Tech Is Splitting in Two: What Prediction Markets Say About the AI Winners, Mass Layoffs, and Where to Put Your Money

The tech sector is not crashing. It's splitting. Prediction markets are painting a picture of an industry that is simultaneously firing people at record pace, funneling enormous sums into a handful of AI leaders, and preparing for massive liquidity events. If you only look at the surface, it seems contradictory. Look a little deeper and a clear pattern emerges: tech is becoming a K-shaped economy, where a small number of companies rocket upward while the rest shed weight to survive.

Let's walk through the numbers, because they tell the whole story.

The Layoff Wave Isn't Over. It's Accelerating.

Betting markets currently place an 84.5% probability that tech layoffs in 2026 will exceed those in 2025, which was already an elevated year. This isn't a blip. This is a structural contraction in the tech labor market, driven by two forces working together: companies adopting AI to do work that humans used to do, and a broader push for efficiency as growth slows for all but the top players.

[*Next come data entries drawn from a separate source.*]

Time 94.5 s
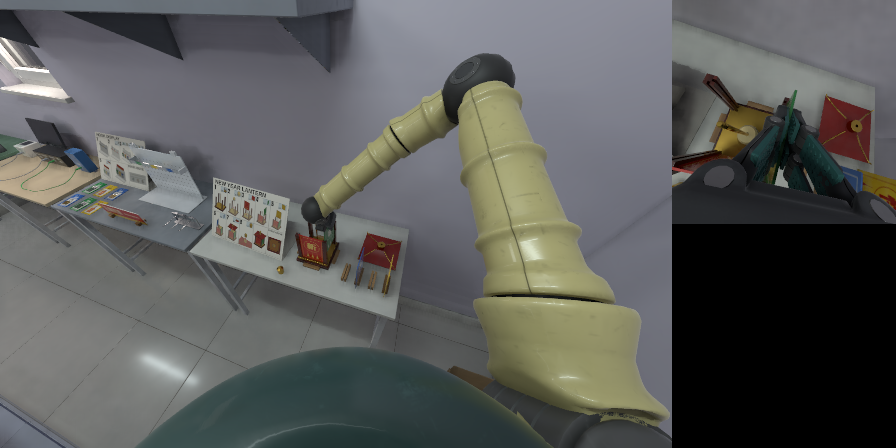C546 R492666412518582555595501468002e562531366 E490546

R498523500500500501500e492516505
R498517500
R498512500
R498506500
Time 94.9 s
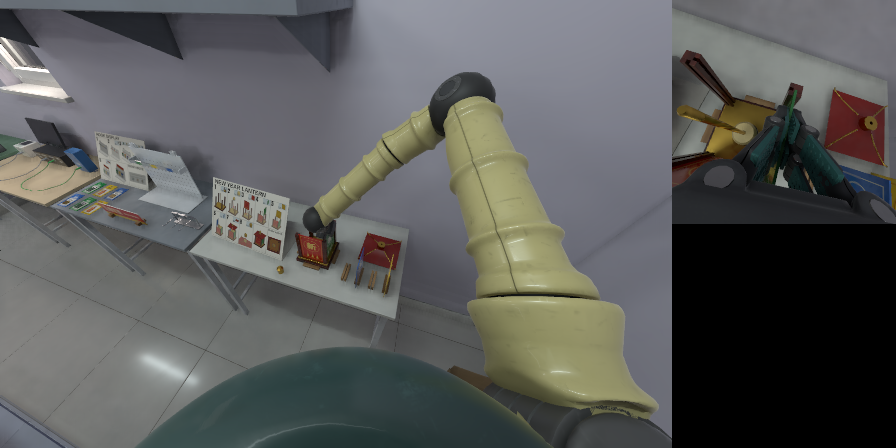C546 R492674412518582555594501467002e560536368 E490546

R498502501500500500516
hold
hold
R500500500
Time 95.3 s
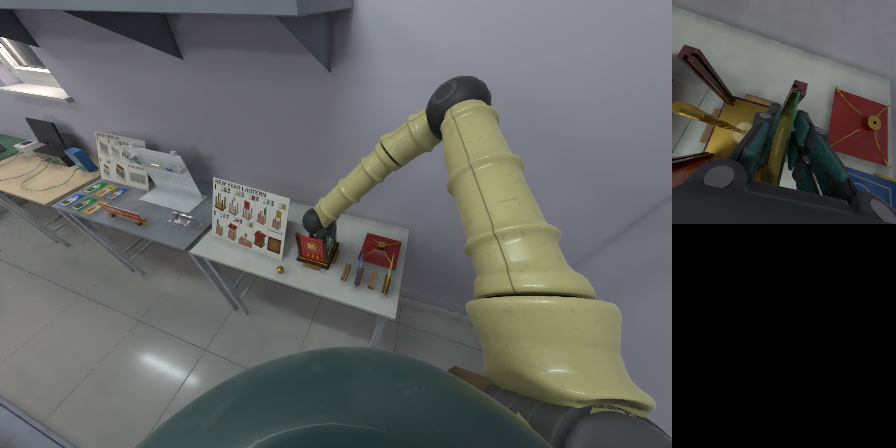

Think of it like a forest fire. The companies at the canopy level, the ones with the best AI, are absorbing all the sunlight. Everything underneath is getting starved, and headcounts are the first thing to go.

The AI Race Is Down to a Few Horses

Prediction markets on who will have the best AI model by December 2026 show extreme concentration:

  • Anthropic: 57% probability of leading
  • Google: 24%
  • OpenAI: 10%
  • xAI (Elon Musk's AI company): 7%

That's a remarkable distribution. Anthropic, a private company, is the runaway favorite. Google is a clear second. And OpenAI, the company most people associate with AI thanks to ChatGPT, has fallen to just a 10% chance of having the best model by year-end. The market is saying that the AI frontier is narrowing, not broadening. Fewer companies are winning, and they're winning bigger.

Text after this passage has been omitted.